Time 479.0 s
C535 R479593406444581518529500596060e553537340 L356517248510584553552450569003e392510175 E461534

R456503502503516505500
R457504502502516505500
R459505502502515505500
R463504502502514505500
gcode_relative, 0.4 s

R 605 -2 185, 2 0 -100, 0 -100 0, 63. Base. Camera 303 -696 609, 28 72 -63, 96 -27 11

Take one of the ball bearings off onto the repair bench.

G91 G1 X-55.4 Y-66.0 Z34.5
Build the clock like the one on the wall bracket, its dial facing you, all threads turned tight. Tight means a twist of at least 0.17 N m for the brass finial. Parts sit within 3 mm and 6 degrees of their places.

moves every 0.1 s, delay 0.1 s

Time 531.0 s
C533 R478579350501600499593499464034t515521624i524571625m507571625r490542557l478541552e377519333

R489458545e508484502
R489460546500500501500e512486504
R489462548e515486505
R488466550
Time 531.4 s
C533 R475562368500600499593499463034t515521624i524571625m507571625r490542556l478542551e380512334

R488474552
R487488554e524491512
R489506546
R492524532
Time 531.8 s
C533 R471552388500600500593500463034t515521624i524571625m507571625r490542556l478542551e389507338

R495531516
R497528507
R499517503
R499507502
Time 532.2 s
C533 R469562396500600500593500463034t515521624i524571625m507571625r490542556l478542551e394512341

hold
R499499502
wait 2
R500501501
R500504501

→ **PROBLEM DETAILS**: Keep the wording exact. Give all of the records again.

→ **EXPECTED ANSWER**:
Time 479.0 s
C535 R479593406444581518529500596060e553537340 L356517248510584553552450569003e392510175 E461534

R456503502503516505500
R457504502502516505500
R459505502502515505500
R463504502502514505500
gcode_relative, 0.4 s

R 605 -2 185, 2 0 -100, 0 -100 0, 63. Base. Camera 303 -696 609, 28 72 -63, 96 -27 11

Take one of the ball bearings off onto the repair bench.

G91 G1 X-55.4 Y-66.0 Z34.5
Build the clock like the one on the wall bracket, its dial facing you, all threads turned tight. Tight means a twist of at least 0.17 N m for the brass finial. Parts sit within 3 mm and 6 degrees of their places.

moves every 0.1 s, delay 0.1 s

Time 531.0 s
C533 R478579350501600499593499464034t515521624i524571625m507571625r490542557l478541552e377519333

R489458545e508484502
R489460546500500501500e512486504
R489462548e515486505
R488466550
Time 531.4 s
C533 R475562368500600499593499463034t515521624i524571625m507571625r490542556l478542551e380512334

R488474552
R487488554e524491512
R489506546
R492524532
Time 531.8 s
C533 R471552388500600500593500463034t515521624i524571625m507571625r490542556l478542551e389507338

R495531516
R497528507
R499517503
R499507502
Time 532.2 s
C533 R469562396500600500593500463034t515521624i524571625m507571625r490542556l478542551e394512341

hold
R499499502
wait 2
R500501501
R500504501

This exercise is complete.